The eight-hour interview with the subject, Ned Cobb, resulted in her husband's book "All God's Dangers: The Life of Nate Shaw," which won the National Book Award. The subject's great-granddaughter, Sharlene Cobb, joined Theodore Rosengarten during a program at Circular Congregational Church in March.
Avery Research Center
Among those involved in the alliance is Deborah Wright, coordinator of special projects at Avery Research Center for African American History and Culture.
Wright conducts oral interviews with local sweetgrass basketmakers about the basketmaking tradition brought to the Lowcountry by enslaved Africans.
"I want them to tell their stories about why they make baskets, who trained them. I want them to talk about how they feel about basketmaking and to get an understanding about how they feel about the tradition, whether they think young people will continue it in the future, whether they feel a connection to Africa."
Wright said the community of local basketmakers is too important not to be documented properly.
When researchers visit Avery, they can hear recordings of the interviews with the basketmakers or read the interview transcripts. If basketmakers requested that researchers have their permission before using the information, Avery has placed those restrictions on its use.
"I remember the time when the academics didn't do this," Wright said. "A person's story was not considered accurate information. But there is something to be gleaned from that too. There is room for the study of folk history and folk culture in the academy now."
North Charleston
Ryan Johnson, a staff assistant in North Charleston Mayor Keith Summey's office, has been interviewing the older people involved in founding the city since October. He's focused on former Mayors John Bourne and Bobby Kinard and past City Council members.
"We are not committing all of our resources," Johnson said. "We do a few here and a few there. We really need to get these stories documented. We would like to see them used publicly. To fully understand the community, you don't just look at facts and figures and things.
"We had a community member die who was essential in starting our Cultural Arts Department," Johnson said. "Of course, we have all of the hard facts, but we really did not have the social aspect that we needed to give the human perspective. That makes the history more colorful."
Carolinas Conversations
The Carolinas Conversations Collection is a digital collection of transcribed audio and video recordings of conversations about health that can be used for research, said Charlene Pope, principal investigator and archivist.

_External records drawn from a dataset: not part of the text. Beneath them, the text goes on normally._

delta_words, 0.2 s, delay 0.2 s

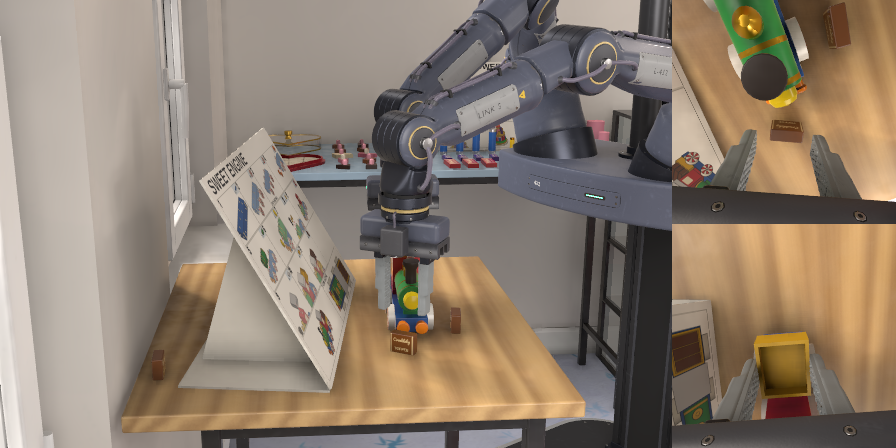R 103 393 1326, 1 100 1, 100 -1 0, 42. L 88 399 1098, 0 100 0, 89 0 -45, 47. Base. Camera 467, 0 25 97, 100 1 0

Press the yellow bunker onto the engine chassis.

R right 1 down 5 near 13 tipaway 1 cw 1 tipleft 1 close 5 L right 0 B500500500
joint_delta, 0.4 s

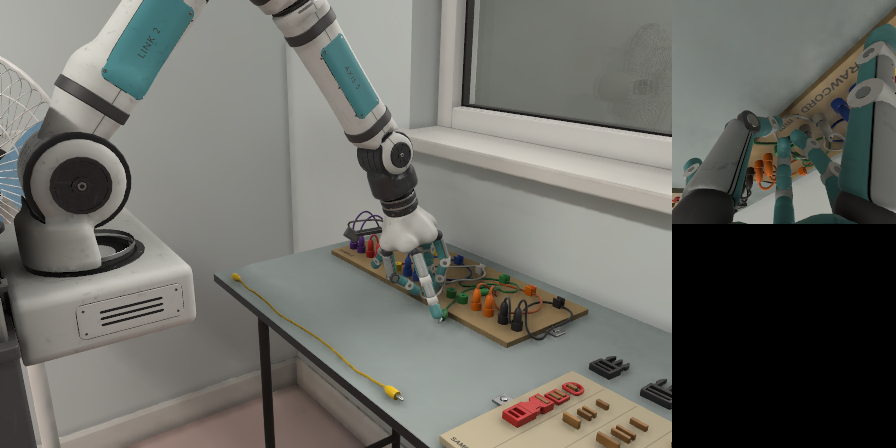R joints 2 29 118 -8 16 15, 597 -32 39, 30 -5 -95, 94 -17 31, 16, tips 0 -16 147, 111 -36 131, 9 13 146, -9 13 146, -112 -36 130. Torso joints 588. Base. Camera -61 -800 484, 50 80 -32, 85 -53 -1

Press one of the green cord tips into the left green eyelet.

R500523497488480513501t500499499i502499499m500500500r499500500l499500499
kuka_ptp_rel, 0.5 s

The digital collection, to be archived at the Medical University of South Carolina, records oral interviews with local people and those across the Carolinas who are older than 65, come from various ethnic groups and have a range of illnesses.
Research of orally communicated information indicated a vital need for a project to collect health information from older people across racial, ethnic and language groups, Pope said.
The three-year project, funded by the National Library of Medicine of the National Institutes of Health, is designed to help remedy that situation.
Interviewees are questioned first by MUSC student volunteers, then by volunteers from around the Carolinas as to how they acquired and live with their disease. The manner in which an interviewee responds to questions about the disease is studied for clues as to cultural differences in attitudes about having and treating it.
The interviewees sign a Health Insurance Portability and Accountability Act authorization form and the project gives them aliases to protect their privacy.
The Web-based collection of oral histories, set to go online in 2010, will be arranged so researchers can retrieve information by diseases, ethnicity and gender. Any researcher who wants to access the database will have to submit a proposal to Carolina Conversations.